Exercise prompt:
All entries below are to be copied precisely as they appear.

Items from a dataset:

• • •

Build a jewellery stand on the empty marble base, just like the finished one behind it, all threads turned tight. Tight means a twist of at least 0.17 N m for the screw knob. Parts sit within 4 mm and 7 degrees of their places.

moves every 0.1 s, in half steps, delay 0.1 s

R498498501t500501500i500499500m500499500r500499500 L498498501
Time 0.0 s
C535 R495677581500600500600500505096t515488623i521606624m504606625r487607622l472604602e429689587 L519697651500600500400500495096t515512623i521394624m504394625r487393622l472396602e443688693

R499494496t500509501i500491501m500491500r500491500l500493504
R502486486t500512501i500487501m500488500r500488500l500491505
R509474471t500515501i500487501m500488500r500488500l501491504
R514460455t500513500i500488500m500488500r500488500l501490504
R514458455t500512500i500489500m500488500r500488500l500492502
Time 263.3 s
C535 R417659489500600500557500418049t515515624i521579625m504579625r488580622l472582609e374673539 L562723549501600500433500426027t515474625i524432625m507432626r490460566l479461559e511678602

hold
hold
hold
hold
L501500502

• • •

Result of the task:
Build a jewellery stand on the empty marble base, just like the finished one behind it, all threads turned tight. Tight means a twist of at least 0.17 N m for the screw knob. Parts sit within 4 mm and 7 degrees of their places.

moves every 0.1 s, in half steps, delay 0.1 s

R498498501t500501500i500499500m500499500r500499500 L498498501
Time 0.0 s
C535 R495677581500600500600500505096t515488623i521606624m504606625r487607622l472604602e429689587 L519697651500600500400500495096t515512623i521394624m504394625r487393622l472396602e443688693

R499494496t500509501i500491501m500491500r500491500l500493504
R502486486t500512501i500487501m500488500r500488500l500491505
R509474471t500515501i500487501m500488500r500488500l501491504
R514460455t500513500i500488500m500488500r500488500l501490504
R514458455t500512500i500489500m500488500r500488500l500492502
Time 263.3 s
C535 R417659489500600500557500418049t515515624i521579625m504579625r488580622l472582609e374673539 L562723549501600500433500426027t515474625i524432625m507432626r490460566l479461559e511678602

hold
hold
hold
hold
L501500502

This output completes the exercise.